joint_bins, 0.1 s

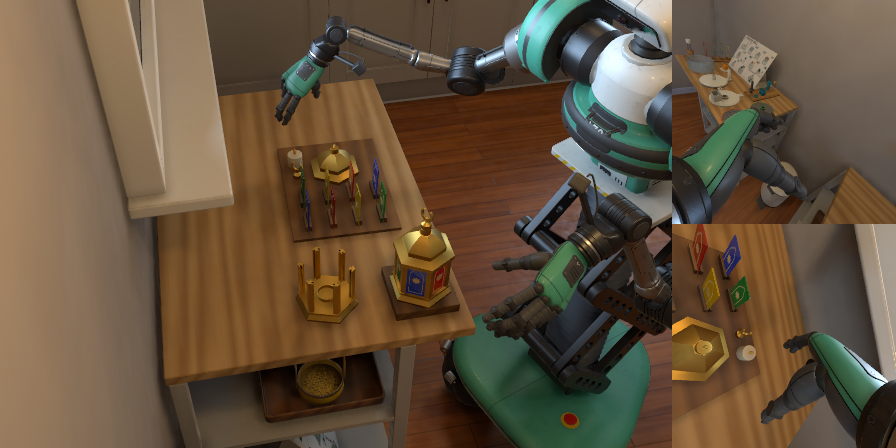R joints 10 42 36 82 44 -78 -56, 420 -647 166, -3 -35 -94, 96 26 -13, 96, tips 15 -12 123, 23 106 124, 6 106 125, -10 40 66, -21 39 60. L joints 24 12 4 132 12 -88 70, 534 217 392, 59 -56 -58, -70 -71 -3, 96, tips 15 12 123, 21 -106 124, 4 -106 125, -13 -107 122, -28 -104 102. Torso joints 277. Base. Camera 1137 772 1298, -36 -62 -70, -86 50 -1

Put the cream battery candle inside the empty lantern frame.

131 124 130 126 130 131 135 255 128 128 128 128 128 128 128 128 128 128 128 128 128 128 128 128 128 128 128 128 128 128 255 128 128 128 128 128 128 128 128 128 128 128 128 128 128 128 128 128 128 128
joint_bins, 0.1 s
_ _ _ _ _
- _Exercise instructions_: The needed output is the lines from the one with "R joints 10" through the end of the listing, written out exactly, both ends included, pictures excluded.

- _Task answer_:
R joints 10 42 36 82 44 -78 -56, 420 -647 166, -3 -35 -94, 96 26 -13, 96, tips 15 -12 123, 23 106 124, 6 106 125, -10 40 66, -21 39 60. L joints 24 12 4 132 12 -88 70, 534 217 392, 59 -56 -58, -70 -71 -3, 96, tips 15 12 123, 21 -106 124, 4 -106 125, -13 -107 122, -28 -104 102. Torso joints 277. Base. Camera 1137 772 1298, -36 -62 -70, -86 50 -1

Put the cream battery candle inside the empty lantern frame.

131 124 130 126 130 131 135 255 128 128 128 128 128 128 128 128 128 128 128 128 128 128 128 128 128 128 128 128 128 128 255 128 128 128 128 128 128 128 128 128 128 128 128 128 128 128 128 128 128 128
joint_bins, 0.1 s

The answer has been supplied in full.